Ray wrote:I don't think anyone has mentioned that a big problem with watching quiz bowls is that the viewer rarely gets to hear the whole question being asked. For anyone trying to play along, it is a great frustration.
Ken Jennings wrote:Ray wrote:I don't think anyone has mentioned that a big problem with watching quiz bowls is that the viewer rarely gets to hear the whole question being asked. For anyone trying to play along, it is a great frustration.
That's usually the big "format" objection given to quiz-bowl-for-an-audience, and I mentioned it briefly in the original blog post.
When I hosted the Minnesota show, I was under strict instructions to take a minute after the fact to explain tossups that were interrupted too quickly, so the audience might be merely annoyed rather than confused. But everyone was surprised how infrequently this was necessary. Maybe the kids were a little rattled by the cameras, or maybe we just underestimated the format, but the buzzers were almost always late enough that the audience understood them...well, at least as well as they would have understood them at the end of the question.

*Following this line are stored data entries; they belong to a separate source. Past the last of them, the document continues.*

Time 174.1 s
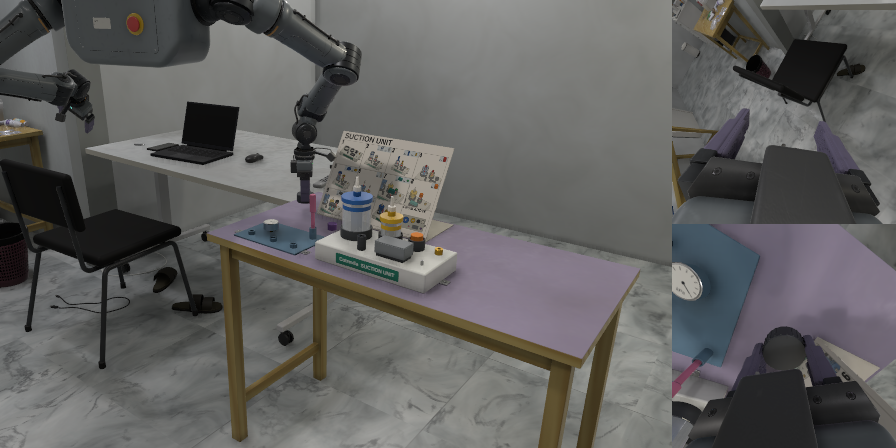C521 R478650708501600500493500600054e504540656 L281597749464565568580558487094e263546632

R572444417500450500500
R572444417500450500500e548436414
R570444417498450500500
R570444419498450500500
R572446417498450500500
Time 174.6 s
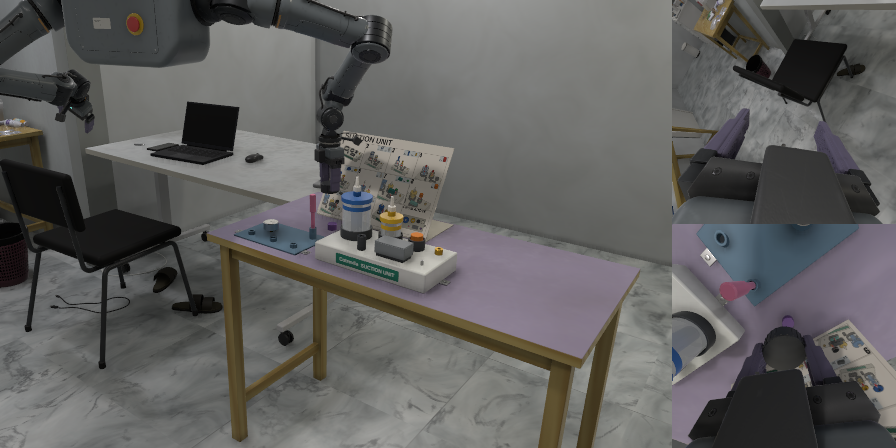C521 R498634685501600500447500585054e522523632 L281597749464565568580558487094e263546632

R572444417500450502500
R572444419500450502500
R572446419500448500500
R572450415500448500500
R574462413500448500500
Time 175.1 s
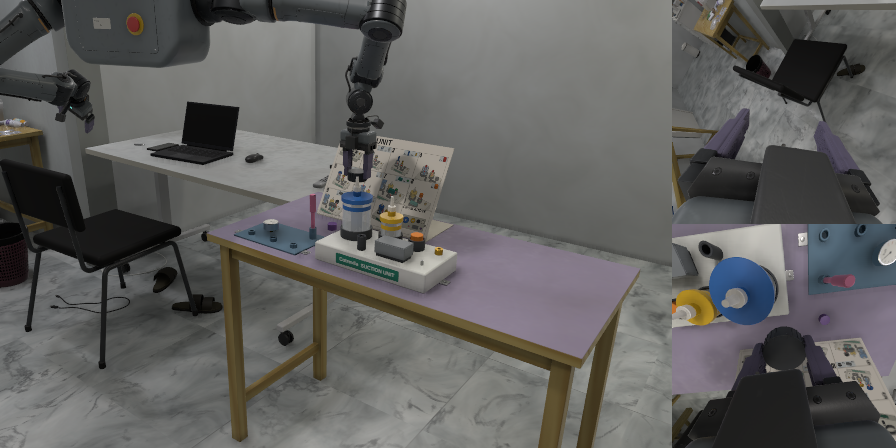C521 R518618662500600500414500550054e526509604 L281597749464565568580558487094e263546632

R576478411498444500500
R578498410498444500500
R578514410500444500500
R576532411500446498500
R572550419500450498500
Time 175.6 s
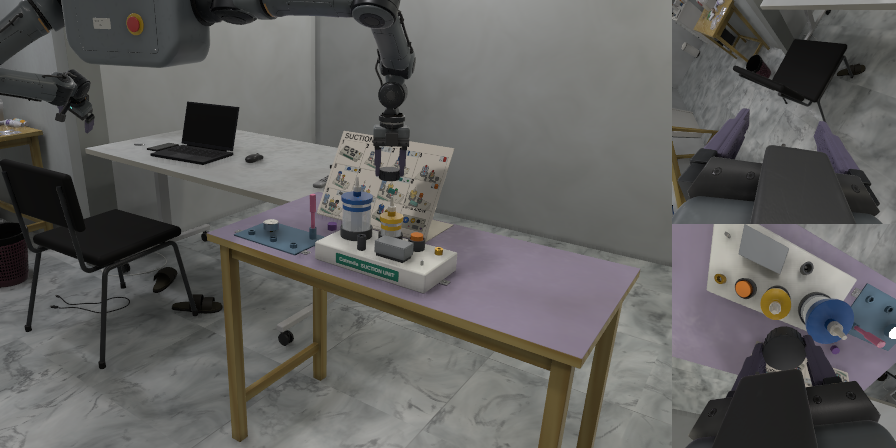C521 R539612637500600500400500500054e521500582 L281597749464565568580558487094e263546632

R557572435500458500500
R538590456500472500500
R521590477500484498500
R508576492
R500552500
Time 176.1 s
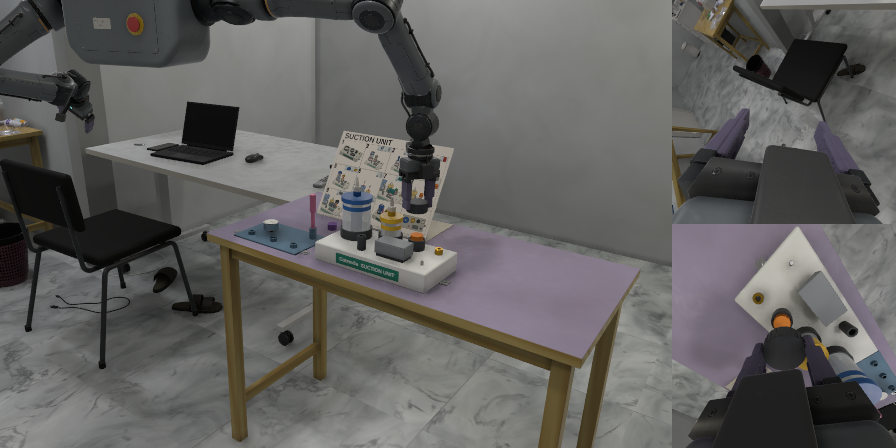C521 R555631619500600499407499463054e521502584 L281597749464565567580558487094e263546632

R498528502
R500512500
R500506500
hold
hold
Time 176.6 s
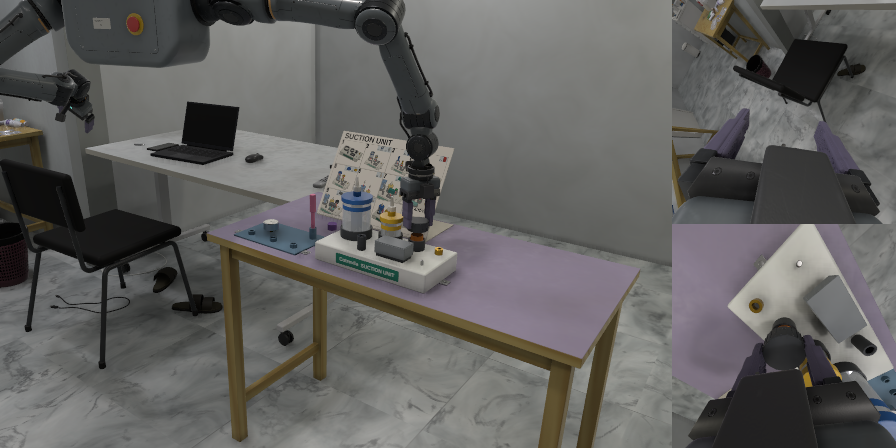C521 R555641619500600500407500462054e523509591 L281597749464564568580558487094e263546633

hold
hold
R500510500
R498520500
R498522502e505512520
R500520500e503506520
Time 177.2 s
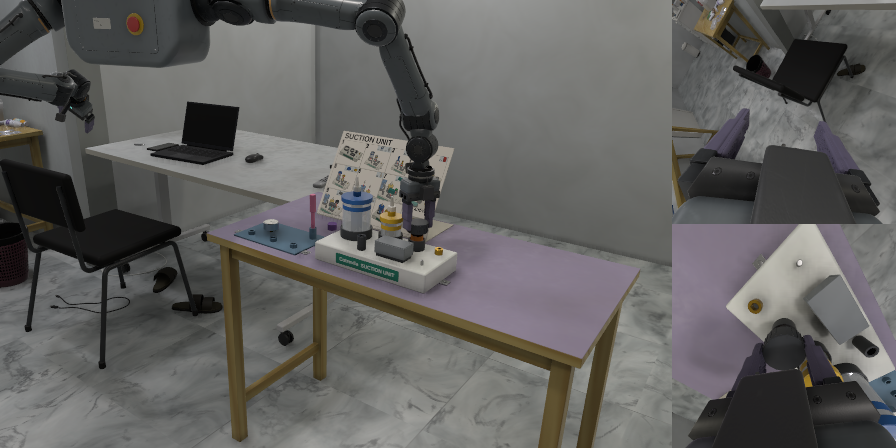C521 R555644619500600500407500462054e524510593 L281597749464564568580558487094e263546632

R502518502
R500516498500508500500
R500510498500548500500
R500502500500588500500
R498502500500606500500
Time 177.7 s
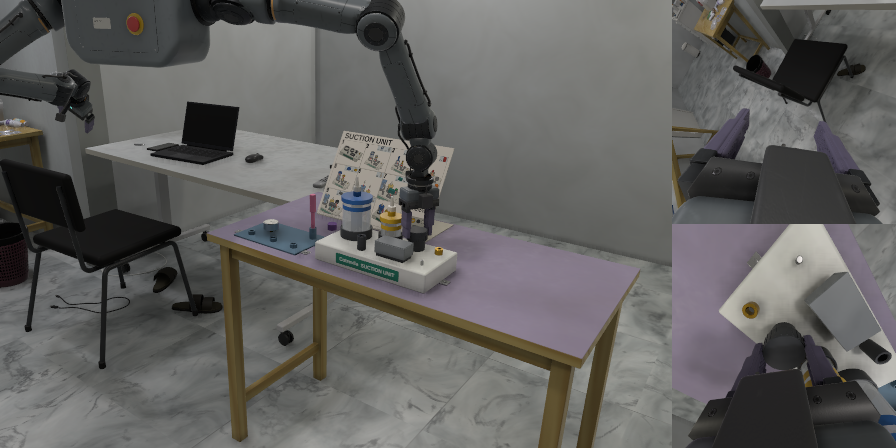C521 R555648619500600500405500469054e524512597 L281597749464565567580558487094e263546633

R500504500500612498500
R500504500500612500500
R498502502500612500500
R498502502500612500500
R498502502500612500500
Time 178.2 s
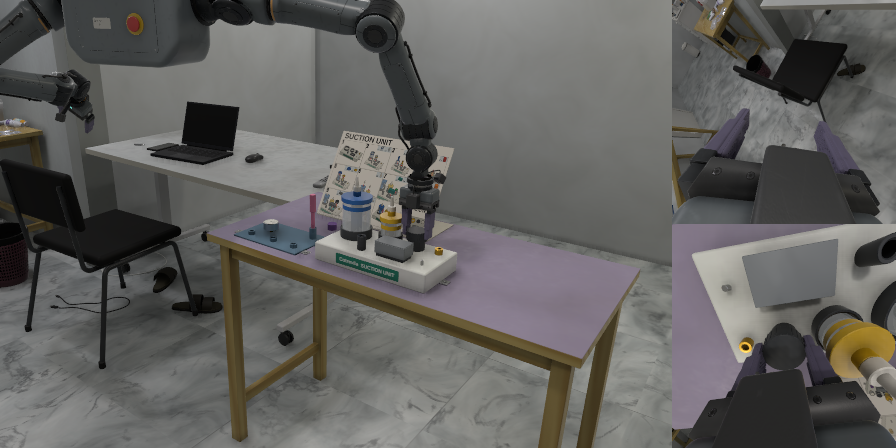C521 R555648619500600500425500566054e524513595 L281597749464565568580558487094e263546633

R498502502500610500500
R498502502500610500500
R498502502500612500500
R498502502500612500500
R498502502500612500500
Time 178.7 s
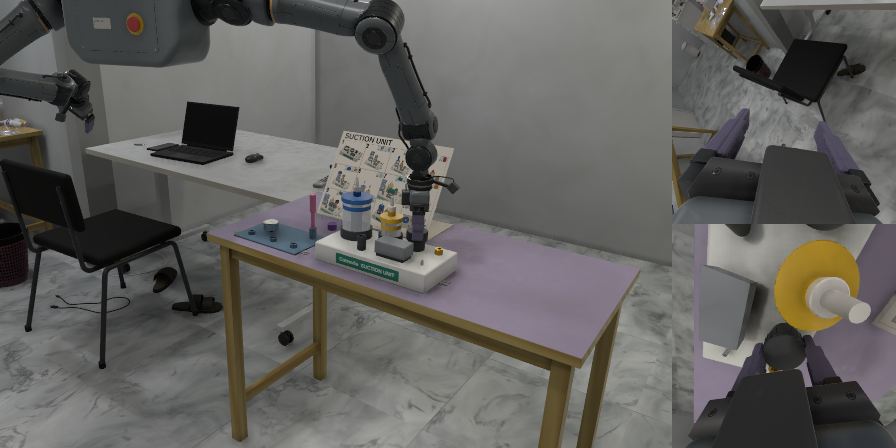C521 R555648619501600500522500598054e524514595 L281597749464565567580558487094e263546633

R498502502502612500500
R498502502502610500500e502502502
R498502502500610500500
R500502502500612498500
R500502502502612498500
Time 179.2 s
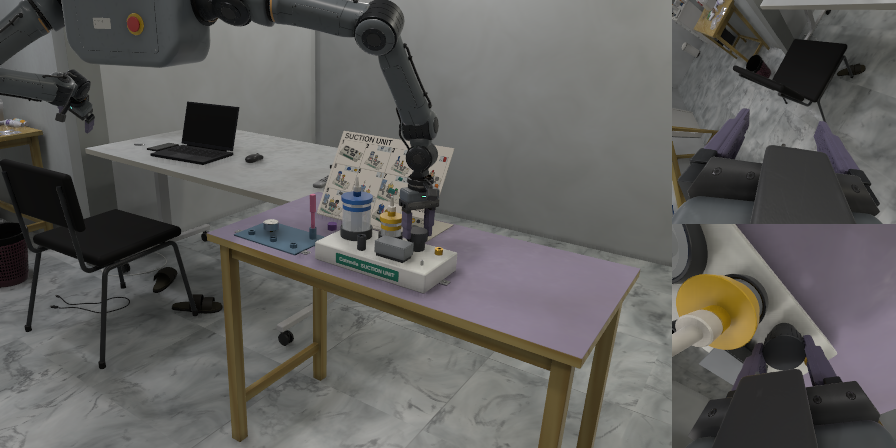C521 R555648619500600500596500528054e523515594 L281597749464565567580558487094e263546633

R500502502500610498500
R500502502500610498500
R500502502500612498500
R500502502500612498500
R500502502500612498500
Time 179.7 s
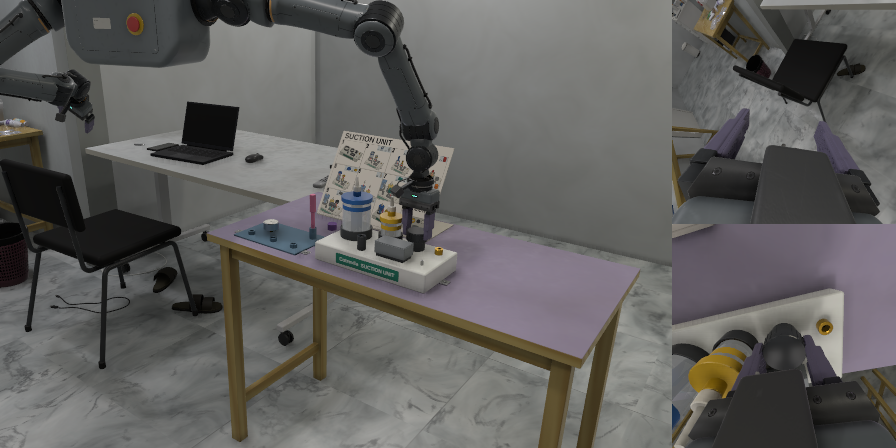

metsfan001 wrote:While not exactly quiz bowl, someone told me an excellent idea a while back: a National Trivia Tournament. The specific format logistics would have to be worked out, but the general idea is that the country (or continent, or world, even) is split up into regions, each of which has a qualifying tournament. The top people qualify for a national tournament (perhaps about 200 people total), which is televised/webcast. Successful players could return year after year, gather followings, and so on (like WSoP). Money could be gotten from entries fees, but funding would probably be needed to get it off the ground (hello, Ken).